Er zijn veel koudbloedige dieren op aarde: kraakbeenachtige, visachtige, benige en kraakbeenachtige vissen, amfibieën met en zonder staart, schildpadden, krokodillen, slangen en hagedissen. Elke klasse en orde van gewervelde dieren heeft zijn eigen kampioenen, maar er is een dier dat verreweg de grootste is onder zijn koelbloedige tegenhangers.
Maten van de koelbloedige
Een van de grootste individuen onder de koudbloedige beenvissen is de maanvis, die vijf en een halve meter lang is. In 1908 werd een exemplaar van 426 voet van zo'n gevangen vis gewogen en 2 ton 235 kilogram getrokken. Het gewicht van dergelijke kraakbeenvissen als beluga kan oplopen tot 1.500 kilogram, terwijl de parameters van kraakbeenachtig zeeleven kunnen oplopen van 5 tot 34 ton met een lengte van 12 tot 20 meter.
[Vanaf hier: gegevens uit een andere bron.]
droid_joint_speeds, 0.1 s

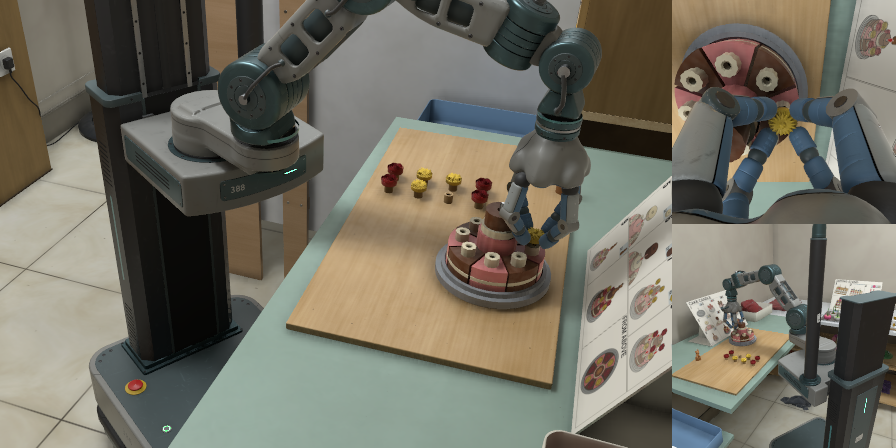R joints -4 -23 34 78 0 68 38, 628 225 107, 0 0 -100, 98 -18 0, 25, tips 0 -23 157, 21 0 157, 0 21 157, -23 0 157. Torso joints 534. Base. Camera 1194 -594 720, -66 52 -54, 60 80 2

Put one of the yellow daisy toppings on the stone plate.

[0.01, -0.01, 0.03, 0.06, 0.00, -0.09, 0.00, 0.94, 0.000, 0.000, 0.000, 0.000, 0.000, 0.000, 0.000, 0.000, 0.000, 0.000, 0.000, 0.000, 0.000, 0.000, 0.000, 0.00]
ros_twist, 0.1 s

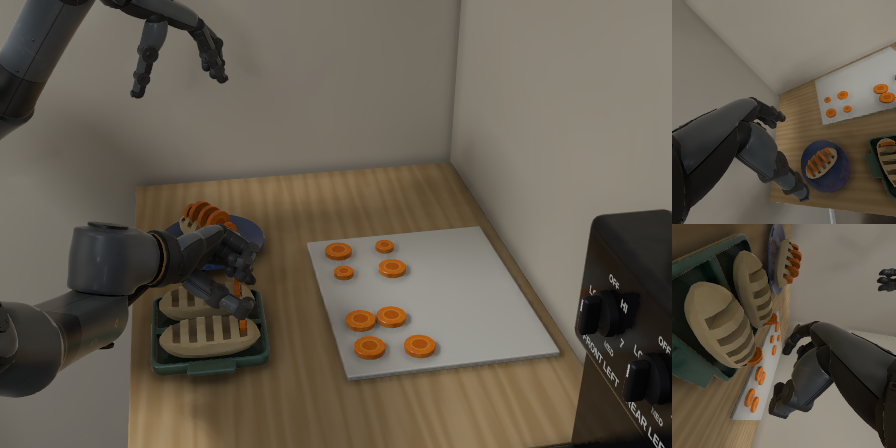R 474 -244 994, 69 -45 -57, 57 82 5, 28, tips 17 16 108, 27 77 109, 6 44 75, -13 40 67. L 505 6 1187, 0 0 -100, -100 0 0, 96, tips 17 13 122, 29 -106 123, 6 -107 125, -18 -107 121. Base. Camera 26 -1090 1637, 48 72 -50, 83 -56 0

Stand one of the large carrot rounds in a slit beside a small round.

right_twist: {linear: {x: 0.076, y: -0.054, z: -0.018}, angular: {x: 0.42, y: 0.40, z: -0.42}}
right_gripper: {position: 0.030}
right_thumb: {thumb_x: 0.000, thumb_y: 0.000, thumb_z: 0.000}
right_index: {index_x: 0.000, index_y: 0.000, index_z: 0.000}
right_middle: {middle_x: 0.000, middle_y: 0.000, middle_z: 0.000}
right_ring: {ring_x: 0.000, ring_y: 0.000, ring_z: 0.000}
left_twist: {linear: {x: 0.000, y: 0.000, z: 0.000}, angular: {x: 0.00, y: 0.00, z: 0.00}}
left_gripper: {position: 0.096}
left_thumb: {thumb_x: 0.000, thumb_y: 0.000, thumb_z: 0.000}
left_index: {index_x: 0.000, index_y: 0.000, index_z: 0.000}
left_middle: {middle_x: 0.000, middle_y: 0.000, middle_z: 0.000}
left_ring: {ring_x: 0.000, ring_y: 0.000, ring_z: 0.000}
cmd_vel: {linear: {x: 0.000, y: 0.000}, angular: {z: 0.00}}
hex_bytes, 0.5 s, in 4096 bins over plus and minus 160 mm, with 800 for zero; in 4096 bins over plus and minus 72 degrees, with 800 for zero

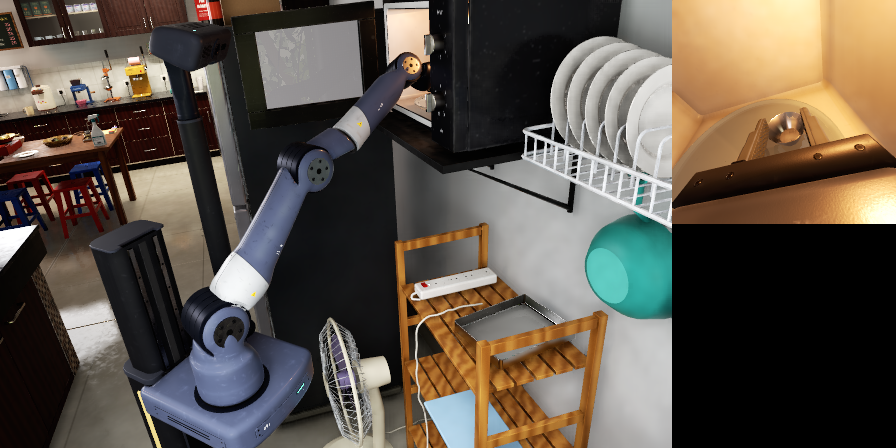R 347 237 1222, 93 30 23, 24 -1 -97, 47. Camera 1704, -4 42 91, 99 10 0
Onder de slangen zijn de grootste koelbloedige de anaconda's, die meer dan 220 kilogram kunnen wegen en tot ongelooflijke afmetingen kunnen groeien.
Komodovaranen behoren ook tot de grootste koelbloedige dieren - hagedissen, waarvan het gewicht 166 kilogram kan bereiken. Er zijn echter schildpadden die 400 tot 800 kilogram wegen - een landolifantschildpad kan bijvoorbeeld ongeveer 400 kilogram wegen en een zeeleerschildpad is 2 keer zwaarder dan een olifant. Onder reptielen zijn krokodillen ook recordhouders, groeien tot 7 meter lang en wegen ongeveer een ton.
Het grootste dier op aarde - recordhouder
De grootste en zwaarste dieren van de koelbloedige orde van vandaag zijn walvishaaien, die gemiddeld 34 ton wegen. Ondanks hun afkomst zijn deze zeereuzen vrij vreedzaam - duikers nemen vaak foto's met ze en berijden ze zelfs. Er moet echter aan worden herinnerd dat walvishaaien een zeer ruwe huid en een extreem krachtige staart hebben, die een persoon kan doden of een boot kan overstromen.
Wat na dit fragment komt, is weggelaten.